そんなある日、瀬戸島さんのスマートフォンに見覚えのない通知が届きました。LINEのグループに勝手に追加されていたのです。

グループ名は「投資学習会」。最初は無視しようと思いましたが、グループ内でのやりとりが気になり、瀬戸島さんは少しずつ覗き見るようになりました。そこでは、投資の先生と呼ばれる人物が、生徒たちの質問に的確に答えていました。

「先生、指示通り売買したら今日の取引で10万円儲かりました!ありがとうございます!」

「素晴らしい成果ですね。これからも頑張りましょう」

生徒たちは先生に尊敬の念を示し、感謝の言葉を返していました。さらに、グループには、稼いだ資金で海外旅行に行ったり高級リゾートで過ごしたりする写真が頻繁にアップされていました。
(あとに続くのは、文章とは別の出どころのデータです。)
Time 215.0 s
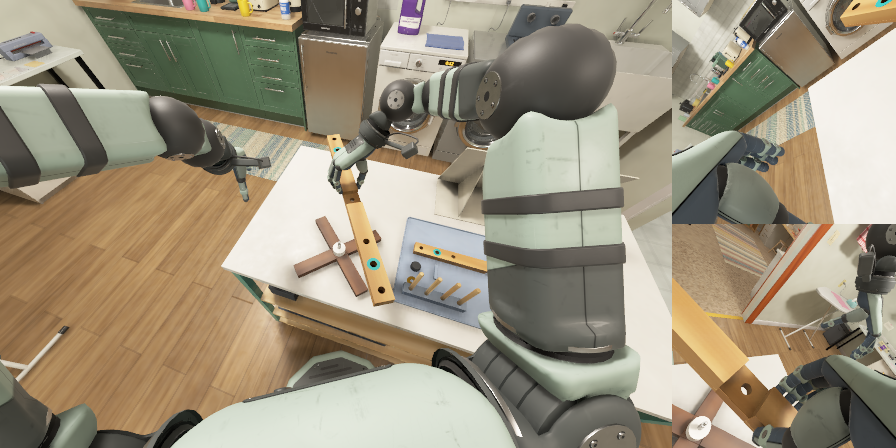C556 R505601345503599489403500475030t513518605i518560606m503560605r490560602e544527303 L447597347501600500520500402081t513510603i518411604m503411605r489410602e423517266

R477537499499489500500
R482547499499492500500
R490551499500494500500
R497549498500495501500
「投資学習会」での華やかな世界を見るにつれて、瀬戸島さんの心は少しずつ揺れ始めていました。

少額取引で信頼できると確信、そして3,000万円が1億2,000万円に

瀬戸島さんは、グループ内で質問をしてみました。すると、先生のアシスタントを名乗る人物から個別のメッセージが届きました。

「瀬戸島さん、まずはデモ取引から始めてみませんか?」

アシスタントは、瀬戸島さんに専用のアプリをダウンロードさせ、デモ取引の方法を懇切丁寧に教えてくれました。アシスタントの指示通りに取引を行うと、面白いように利益が出ていきます。

「すごい! こんなに簡単に儲かるなんて……」

瀬戸島さんは早く本物のお金で取引してみたいとアシスタントに伝えました。しかし、アシスタントは「まだ早いです。もっと練習してからにしましょう」と諭しました。
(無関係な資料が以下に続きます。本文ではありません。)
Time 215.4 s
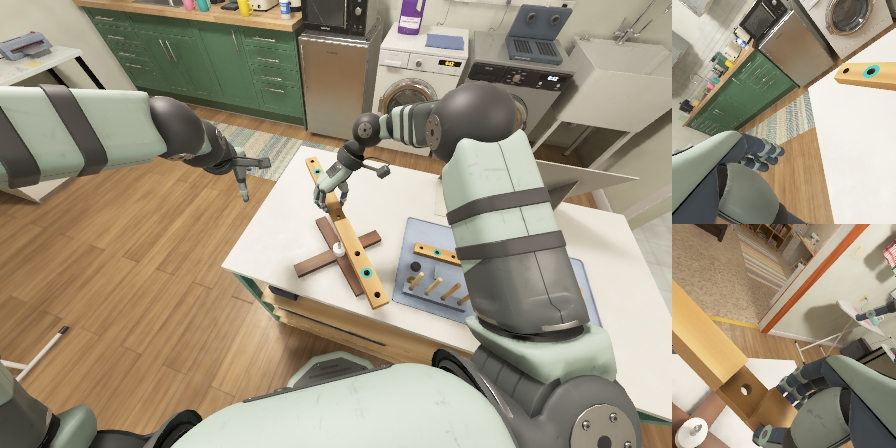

2週間後、ようやく本物の取引を始める許可が下りました。瀬戸島さんは2万円で売買システムを購入し50万円を指定の口座に振り込み、先生の指示通りに売買すると、わずか1週間で95万円にまで増えたのです。

少額の売買を数回繰り返すと、やはりあっという間に利益が出ます。途中、不安になった瀬戸島さんは50万円の引き出しを依頼してみました。すると、翌日には確かに50万円が自分の口座に入金されていました。

そして、これは大丈夫だと確認した瀬戸島さんは、コツコツと貯めてきた大切な3,000万円全額を投資しました。すると、その資金は1億2,000万円にまで膨れ上がりました。

そして、ついに退職を決意したのです。

「ざまあみろ!俺は自由だ」~晴れやかな気分で去った最後の出社日

瀬戸島さんは、上司への恨み節を残して晴れやかに退職願を提出しました。

「ざまあみろ! 俺は自由だ」

心のなかで叫んでいました。これで自分の老後は悠々自適。怖いものはまったくないという気持ちになっていました。

さらに、瀬戸島さんは受け取った退職金2,000万円全額も投資に回すことにしました。資金を置いておくだけで先生の投資手法で自動的に売買してくれるシステムを勧められ、10万円で購入していたのです。そして、自動取引で投資資金はなんと1億8,000万円にまで膨らみました。

ここにきて、瀬戸島さんは「せっかく増えたお金を使って新車でも買おうか」と、1,000万円の引き出しを依頼しました。

しかし、アシスタントから「引き出しの前に納税が必要なので334万円を送金してください」と言われました。しかし、すべて投資に回していて手元にお金がありません。そこで、瀬戸島さんは両親と弟に頼み込んで300万円を調達し、送金しました。

ところが今度は「追加の証拠金420万円が必要です」と言われたのです。不安を感じましたが、消費者金融も使って何とか資金を工面し送金することができました。

しかし、その直後、先生ともアシスタントとも連絡が取れなくなってしまいました。瀬戸島さんの不安は、恐怖へと変わりました。

「どうか戻らせてください」失った約6,000万円と尊厳、そして妻の信頼

銀行や警察に連絡しました。しかし、資金は送金当日に引き出されていて追跡もできないとのこと。振り込め詐欺救済法により、口座にお金が残っていれば一部お金が戻ってくる可能性もありますが、このケースは無理とのこと。また、この種の詐欺師は海外にいる場合も多く、詐欺師を捕まえることはほとんど不可能とのことでした。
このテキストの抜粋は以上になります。